Cleaning nodestore_node table #1808

aminvakil · 2022-11-14T17:31:29Z

Problem Statement

Over time nodestore_node table gets bigger and bigger and currently there is no procedure to clean it up.

A forum comment explaining what nodestore_node is by @untitaker :

To answer the question about purpose of nodestore:

nodestore stores the raw, unindexed parts of the data of an event. For example all event breadcrumbs and contexts are stored there. Clickhouse only stores the data you can search and aggregate by. It only has indices, so to speak.

nodestore has multiple backends. On sentry.io it is not postgres, but google bigtable. We use the postgres backend for local development and for onpremise, but for large-scale installations it is suboptimal.

We don’t have a solution right now for the storage problem in any case, sorry. One thing you should ensure actually runs is sentry cleanup, but it’s definitely possible that nodestore takes this amount of disk space.

https://forum.sentry.io/t/postgres-nodestore-node-table-124gb/12753/3

Solution Brainstorm

There was an idea suggested on forum which worked for me, but I lost all event details.
Something like this would work:

DELETE FROM public.nodestore_node WHERE “timestamp” < NOW() - INTERVAL '1 day';
VACUUM FULL public.nodestore_node;

Change 1 day according to your needs.

Maybe put this in a cron container which gets run every night, we should think about its performance issues though, this took a long time to get executed on our instance, maybe because it wasn't run before, but I'm not sure.

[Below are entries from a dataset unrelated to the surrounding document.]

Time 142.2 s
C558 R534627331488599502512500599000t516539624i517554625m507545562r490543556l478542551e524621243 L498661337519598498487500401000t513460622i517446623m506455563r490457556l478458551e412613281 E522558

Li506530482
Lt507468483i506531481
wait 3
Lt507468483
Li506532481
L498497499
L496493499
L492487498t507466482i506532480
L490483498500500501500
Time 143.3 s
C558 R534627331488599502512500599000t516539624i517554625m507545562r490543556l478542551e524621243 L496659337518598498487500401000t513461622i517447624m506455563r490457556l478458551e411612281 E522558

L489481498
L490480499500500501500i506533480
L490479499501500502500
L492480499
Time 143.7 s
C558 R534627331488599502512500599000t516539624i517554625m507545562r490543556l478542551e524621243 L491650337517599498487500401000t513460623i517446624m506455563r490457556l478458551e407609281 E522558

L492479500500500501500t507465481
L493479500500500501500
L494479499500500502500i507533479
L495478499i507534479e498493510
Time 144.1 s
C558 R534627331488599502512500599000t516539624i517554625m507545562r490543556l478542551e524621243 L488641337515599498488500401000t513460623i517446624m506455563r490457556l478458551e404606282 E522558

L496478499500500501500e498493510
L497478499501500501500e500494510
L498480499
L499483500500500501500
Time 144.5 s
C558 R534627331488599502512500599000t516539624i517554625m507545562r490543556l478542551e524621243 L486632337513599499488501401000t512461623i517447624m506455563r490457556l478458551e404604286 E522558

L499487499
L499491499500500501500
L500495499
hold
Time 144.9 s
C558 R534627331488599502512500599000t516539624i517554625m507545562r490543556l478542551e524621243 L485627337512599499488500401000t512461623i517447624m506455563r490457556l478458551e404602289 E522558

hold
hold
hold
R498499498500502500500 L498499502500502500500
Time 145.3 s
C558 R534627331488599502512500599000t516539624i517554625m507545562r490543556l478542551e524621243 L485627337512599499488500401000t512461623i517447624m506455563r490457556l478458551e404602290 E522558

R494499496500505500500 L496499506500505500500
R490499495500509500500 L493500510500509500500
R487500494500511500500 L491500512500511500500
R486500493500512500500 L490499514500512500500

The text was updated successfully, but these errors were encountered:

aminvakil · 2022-11-14T17:32:03Z

cc @BYK @chadwhitacre @hubertdeng123

BYK · 2022-11-14T17:51:24Z

There are a few interesting and important things:

We can never add the VACUUM FULL public.nodestore_node; part in any kind of production setup as it will lock the whole table for an indefinite time. It also requires additional space on disk so it has a high potential to put the system in an inoperable and hard-to-recover state.
The sentry cleanup command that we trigger via the cron does run nodestore.cleanup():
https://github.com/getsentry/sentry/blob/1d24b160a74e10759d20fa323f5251bffee3f7b5/src/sentry/runner/commands/cleanup.py#L260-L268 which is defined at https://github.com/getsentry/sentry/blob/1d24b160a74e10759d20fa323f5251bffee3f7b5/src/sentry/nodestore/django/backend.py#L54-L62

So technically, this should work, if you set SENTRY_RETENTION_DAYS to 90 or less which is the default. The only missing thing I see here is an explicit VACUUM call but autovacuum should handle that already: https://www.postgresql.org/docs/12/routine-vacuuming.html#AUTOVACUUM

Now we need to figure out which part of the puzzle is broken:

Do we have the nodestore.cleanup() call successfully?
If so, does it actually run the DELETE commands?
If so, does the autovacuum thingy work in the Postgres container or do we need to enable that
Even then, should we issue a manual VACUUM command after a cleanup operation?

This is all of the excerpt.